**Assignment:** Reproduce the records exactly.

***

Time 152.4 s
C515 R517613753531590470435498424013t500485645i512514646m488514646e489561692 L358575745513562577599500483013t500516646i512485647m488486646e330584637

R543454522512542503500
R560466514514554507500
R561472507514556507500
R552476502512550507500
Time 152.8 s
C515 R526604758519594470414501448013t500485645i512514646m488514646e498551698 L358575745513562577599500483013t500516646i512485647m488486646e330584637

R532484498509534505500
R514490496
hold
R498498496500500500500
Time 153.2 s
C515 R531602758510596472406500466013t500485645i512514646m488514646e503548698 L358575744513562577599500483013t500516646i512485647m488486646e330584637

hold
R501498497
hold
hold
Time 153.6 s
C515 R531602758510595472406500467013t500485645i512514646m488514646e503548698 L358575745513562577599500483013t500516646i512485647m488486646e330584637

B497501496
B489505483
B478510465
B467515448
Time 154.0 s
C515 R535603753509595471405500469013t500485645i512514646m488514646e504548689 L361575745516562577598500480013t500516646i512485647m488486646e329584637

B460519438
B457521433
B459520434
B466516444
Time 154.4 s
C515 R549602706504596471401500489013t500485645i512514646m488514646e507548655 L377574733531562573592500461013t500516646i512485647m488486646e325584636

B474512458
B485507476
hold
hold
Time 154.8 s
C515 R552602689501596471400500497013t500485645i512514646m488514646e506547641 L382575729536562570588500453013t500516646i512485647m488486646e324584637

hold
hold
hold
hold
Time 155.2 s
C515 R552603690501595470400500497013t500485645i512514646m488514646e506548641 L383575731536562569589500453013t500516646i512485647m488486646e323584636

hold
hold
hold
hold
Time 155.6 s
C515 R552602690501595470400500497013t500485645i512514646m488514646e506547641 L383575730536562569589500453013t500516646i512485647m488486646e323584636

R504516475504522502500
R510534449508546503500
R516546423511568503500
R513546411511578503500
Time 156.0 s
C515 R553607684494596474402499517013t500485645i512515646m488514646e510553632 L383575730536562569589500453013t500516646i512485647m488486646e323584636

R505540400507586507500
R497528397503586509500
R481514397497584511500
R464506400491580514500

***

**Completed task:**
Time 152.4 s
C515 R517613753531590470435498424013t500485645i512514646m488514646e489561692 L358575745513562577599500483013t500516646i512485647m488486646e330584637

R543454522512542503500
R560466514514554507500
R561472507514556507500
R552476502512550507500
Time 152.8 s
C515 R526604758519594470414501448013t500485645i512514646m488514646e498551698 L358575745513562577599500483013t500516646i512485647m488486646e330584637

R532484498509534505500
R514490496
hold
R498498496500500500500
Time 153.2 s
C515 R531602758510596472406500466013t500485645i512514646m488514646e503548698 L358575744513562577599500483013t500516646i512485647m488486646e330584637

hold
R501498497
hold
hold
Time 153.6 s
C515 R531602758510595472406500467013t500485645i512514646m488514646e503548698 L358575745513562577599500483013t500516646i512485647m488486646e330584637

B497501496
B489505483
B478510465
B467515448
Time 154.0 s
C515 R535603753509595471405500469013t500485645i512514646m488514646e504548689 L361575745516562577598500480013t500516646i512485647m488486646e329584637

B460519438
B457521433
B459520434
B466516444
Time 154.4 s
C515 R549602706504596471401500489013t500485645i512514646m488514646e507548655 L377574733531562573592500461013t500516646i512485647m488486646e325584636

B474512458
B485507476
hold
hold
Time 154.8 s
C515 R552602689501596471400500497013t500485645i512514646m488514646e506547641 L382575729536562570588500453013t500516646i512485647m488486646e324584637

hold
hold
hold
hold
Time 155.2 s
C515 R552603690501595470400500497013t500485645i512514646m488514646e506548641 L383575731536562569589500453013t500516646i512485647m488486646e323584636

hold
hold
hold
hold
Time 155.6 s
C515 R552602690501595470400500497013t500485645i512514646m488514646e506547641 L383575730536562569589500453013t500516646i512485647m488486646e323584636

R504516475504522502500
R510534449508546503500
R516546423511568503500
R513546411511578503500
Time 156.0 s
C515 R553607684494596474402499517013t500485645i512515646m488514646e510553632 L383575730536562569589500453013t500516646i512485647m488486646e323584636

R505540400507586507500
R497528397503586509500
R481514397497584511500
R464506400491580514500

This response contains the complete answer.